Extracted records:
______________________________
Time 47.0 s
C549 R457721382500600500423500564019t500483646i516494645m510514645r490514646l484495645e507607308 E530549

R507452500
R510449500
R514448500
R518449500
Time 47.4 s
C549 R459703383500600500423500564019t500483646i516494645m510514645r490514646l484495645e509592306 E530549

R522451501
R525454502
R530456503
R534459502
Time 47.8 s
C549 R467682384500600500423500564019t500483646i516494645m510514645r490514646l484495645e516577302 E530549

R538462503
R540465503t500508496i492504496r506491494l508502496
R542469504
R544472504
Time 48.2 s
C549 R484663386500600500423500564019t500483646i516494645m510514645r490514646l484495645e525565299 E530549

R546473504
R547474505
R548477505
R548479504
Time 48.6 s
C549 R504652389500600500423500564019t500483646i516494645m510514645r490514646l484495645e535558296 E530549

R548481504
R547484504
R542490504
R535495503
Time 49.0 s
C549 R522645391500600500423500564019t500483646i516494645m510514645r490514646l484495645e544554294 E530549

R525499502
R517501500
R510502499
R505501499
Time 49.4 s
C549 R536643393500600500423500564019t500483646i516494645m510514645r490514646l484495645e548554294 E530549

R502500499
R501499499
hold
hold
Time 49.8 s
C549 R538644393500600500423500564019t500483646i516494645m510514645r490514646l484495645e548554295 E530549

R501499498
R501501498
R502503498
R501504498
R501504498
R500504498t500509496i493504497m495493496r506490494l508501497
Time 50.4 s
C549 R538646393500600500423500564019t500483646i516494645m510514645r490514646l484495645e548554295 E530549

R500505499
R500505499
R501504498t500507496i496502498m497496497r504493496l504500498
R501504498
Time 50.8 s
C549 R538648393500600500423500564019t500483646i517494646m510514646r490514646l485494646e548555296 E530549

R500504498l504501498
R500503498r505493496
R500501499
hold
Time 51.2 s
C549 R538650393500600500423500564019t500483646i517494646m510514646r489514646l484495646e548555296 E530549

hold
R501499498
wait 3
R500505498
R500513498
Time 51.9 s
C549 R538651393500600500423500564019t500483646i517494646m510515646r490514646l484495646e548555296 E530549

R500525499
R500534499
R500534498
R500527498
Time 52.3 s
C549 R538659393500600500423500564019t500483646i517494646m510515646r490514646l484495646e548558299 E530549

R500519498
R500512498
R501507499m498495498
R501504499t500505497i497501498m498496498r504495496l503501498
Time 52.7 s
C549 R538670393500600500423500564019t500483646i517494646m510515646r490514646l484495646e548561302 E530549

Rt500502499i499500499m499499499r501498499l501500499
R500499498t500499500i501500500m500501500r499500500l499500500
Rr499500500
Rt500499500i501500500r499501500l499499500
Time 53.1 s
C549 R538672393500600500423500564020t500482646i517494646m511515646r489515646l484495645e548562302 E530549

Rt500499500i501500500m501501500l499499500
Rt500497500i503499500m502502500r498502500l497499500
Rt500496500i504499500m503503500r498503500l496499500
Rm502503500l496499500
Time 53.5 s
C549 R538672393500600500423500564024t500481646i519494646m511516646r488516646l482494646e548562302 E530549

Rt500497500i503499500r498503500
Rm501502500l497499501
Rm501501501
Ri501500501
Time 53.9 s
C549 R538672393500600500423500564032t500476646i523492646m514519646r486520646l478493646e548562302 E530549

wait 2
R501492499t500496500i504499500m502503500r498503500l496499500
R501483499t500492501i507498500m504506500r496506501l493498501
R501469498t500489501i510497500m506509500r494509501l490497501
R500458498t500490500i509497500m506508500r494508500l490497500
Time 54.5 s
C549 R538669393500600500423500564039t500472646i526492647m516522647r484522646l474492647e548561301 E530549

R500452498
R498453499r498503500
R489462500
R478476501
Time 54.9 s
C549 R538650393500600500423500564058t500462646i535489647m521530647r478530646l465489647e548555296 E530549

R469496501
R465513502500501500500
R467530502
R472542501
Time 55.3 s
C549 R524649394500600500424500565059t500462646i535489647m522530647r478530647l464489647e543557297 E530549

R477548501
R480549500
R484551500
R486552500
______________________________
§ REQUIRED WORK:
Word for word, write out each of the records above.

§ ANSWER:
Time 47.0 s
C549 R457721382500600500423500564019t500483646i516494645m510514645r490514646l484495645e507607308 E530549

R507452500
R510449500
R514448500
R518449500
Time 47.4 s
C549 R459703383500600500423500564019t500483646i516494645m510514645r490514646l484495645e509592306 E530549

R522451501
R525454502
R530456503
R534459502
Time 47.8 s
C549 R467682384500600500423500564019t500483646i516494645m510514645r490514646l484495645e516577302 E530549

R538462503
R540465503t500508496i492504496r506491494l508502496
R542469504
R544472504
Time 48.2 s
C549 R484663386500600500423500564019t500483646i516494645m510514645r490514646l484495645e525565299 E530549

R546473504
R547474505
R548477505
R548479504
Time 48.6 s
C549 R504652389500600500423500564019t500483646i516494645m510514645r490514646l484495645e535558296 E530549

R548481504
R547484504
R542490504
R535495503
Time 49.0 s
C549 R522645391500600500423500564019t500483646i516494645m510514645r490514646l484495645e544554294 E530549

R525499502
R517501500
R510502499
R505501499
Time 49.4 s
C549 R536643393500600500423500564019t500483646i516494645m510514645r490514646l484495645e548554294 E530549

R502500499
R501499499
hold
hold
Time 49.8 s
C549 R538644393500600500423500564019t500483646i516494645m510514645r490514646l484495645e548554295 E530549

R501499498
R501501498
R502503498
R501504498
R501504498
R500504498t500509496i493504497m495493496r506490494l508501497
Time 50.4 s
C549 R538646393500600500423500564019t500483646i516494645m510514645r490514646l484495645e548554295 E530549

R500505499
R500505499
R501504498t500507496i496502498m497496497r504493496l504500498
R501504498
Time 50.8 s
C549 R538648393500600500423500564019t500483646i517494646m510514646r490514646l485494646e548555296 E530549

R500504498l504501498
R500503498r505493496
R500501499
hold
Time 51.2 s
C549 R538650393500600500423500564019t500483646i517494646m510514646r489514646l484495646e548555296 E530549

hold
R501499498
wait 3
R500505498
R500513498
Time 51.9 s
C549 R538651393500600500423500564019t500483646i517494646m510515646r490514646l484495646e548555296 E530549

R500525499
R500534499
R500534498
R500527498
Time 52.3 s
C549 R538659393500600500423500564019t500483646i517494646m510515646r490514646l484495646e548558299 E530549

R500519498
R500512498
R501507499m498495498
R501504499t500505497i497501498m498496498r504495496l503501498
Time 52.7 s
C549 R538670393500600500423500564019t500483646i517494646m510515646r490514646l484495646e548561302 E530549

Rt500502499i499500499m499499499r501498499l501500499
R500499498t500499500i501500500m500501500r499500500l499500500
Rr499500500
Rt500499500i501500500r499501500l499499500
Time 53.1 s
C549 R538672393500600500423500564020t500482646i517494646m511515646r489515646l484495645e548562302 E530549

Rt500499500i501500500m501501500l499499500
Rt500497500i503499500m502502500r498502500l497499500
Rt500496500i504499500m503503500r498503500l496499500
Rm502503500l496499500
Time 53.5 s
C549 R538672393500600500423500564024t500481646i519494646m511516646r488516646l482494646e548562302 E530549

Rt500497500i503499500r498503500
Rm501502500l497499501
Rm501501501
Ri501500501
Time 53.9 s
C549 R538672393500600500423500564032t500476646i523492646m514519646r486520646l478493646e548562302 E530549

wait 2
R501492499t500496500i504499500m502503500r498503500l496499500
R501483499t500492501i507498500m504506500r496506501l493498501
R501469498t500489501i510497500m506509500r494509501l490497501
R500458498t500490500i509497500m506508500r494508500l490497500
Time 54.5 s
C549 R538669393500600500423500564039t500472646i526492647m516522647r484522646l474492647e548561301 E530549

R500452498
R498453499r498503500
R489462500
R478476501
Time 54.9 s
C549 R538650393500600500423500564058t500462646i535489647m521530647r478530646l465489647e548555296 E530549

R469496501
R465513502500501500500
R467530502
R472542501
Time 55.3 s
C549 R524649394500600500424500565059t500462646i535489647m522530647r478530647l464489647e543557297 E530549

R477548501
R480549500
R484551500
R486552500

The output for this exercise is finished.